If you were to just install the Linux operating system on your hard disk, you would not be able to do very much. What actually makes Linux so useful is all of the extra things which are brought with it. This is essentially true for every operating system.
What makes Linux so useful as well as powerful are all the of services, which are generally referred to as daemons. These daemons typically run without user intervention providing everything from printing to file services to Web pages and beyond. Because they are not part of the operating system proper they are normally loaded separately from the kernel. Although many of these services could be made part of the kernel, they are mostly separate programs. Because they are separate programs something needs to configure and start them.
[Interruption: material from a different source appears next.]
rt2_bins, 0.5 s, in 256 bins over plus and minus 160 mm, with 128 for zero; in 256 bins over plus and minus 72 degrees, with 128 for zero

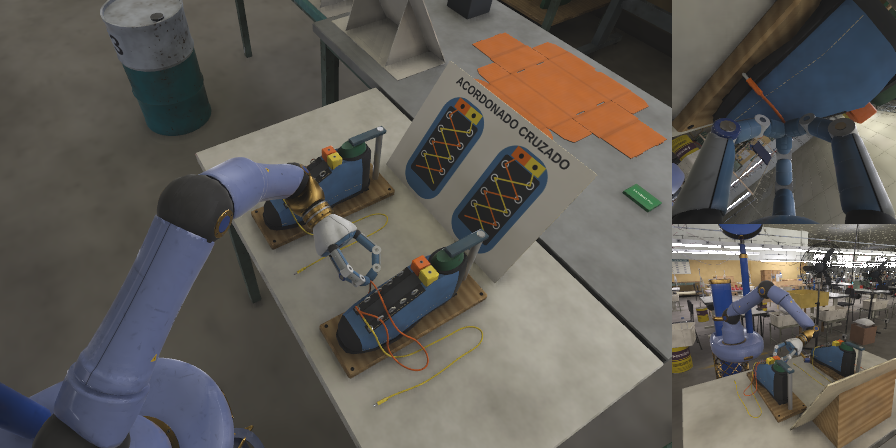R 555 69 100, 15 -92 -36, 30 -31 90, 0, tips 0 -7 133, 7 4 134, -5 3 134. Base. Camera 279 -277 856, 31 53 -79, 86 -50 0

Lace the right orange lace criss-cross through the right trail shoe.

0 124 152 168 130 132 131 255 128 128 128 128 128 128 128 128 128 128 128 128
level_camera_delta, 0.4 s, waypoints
In most cases, simply installing a particular package is sufficient to activate the appropriate daemon. However, there are times when you need to make changes to how these demons behave, which often means changing the way the program starts up. In order to be able to do that, you obviously need to know just how and where these daemons are started in the first place. That's exactly what we're going to talk about here.
Once the kernel is loaded, one of the last things it does is to start the init process. The job of the init process (or simply init) is to start all of the daemons at the appropriate time. What the appropriate time is depends on a number of different things. For example, you may be performing administrative tasks and you do not want certain daemons to be running. Although you can stop those demons you do not need, the system provides a mechanism to do this automatically.
To understand this mechanism we need to talk about something called "run states" or "run levels". Most users (and many administrators, for that matter) are familiar with only one run level. This is the run level in which the system is performing all of its normal functions. Users can login, submit print jobs, access Web pages, and do everything else one would expect. This run level is commonly referred to as multiuser mode. In contrast, maintenance or single user mode is normally recommended for administrative tasks.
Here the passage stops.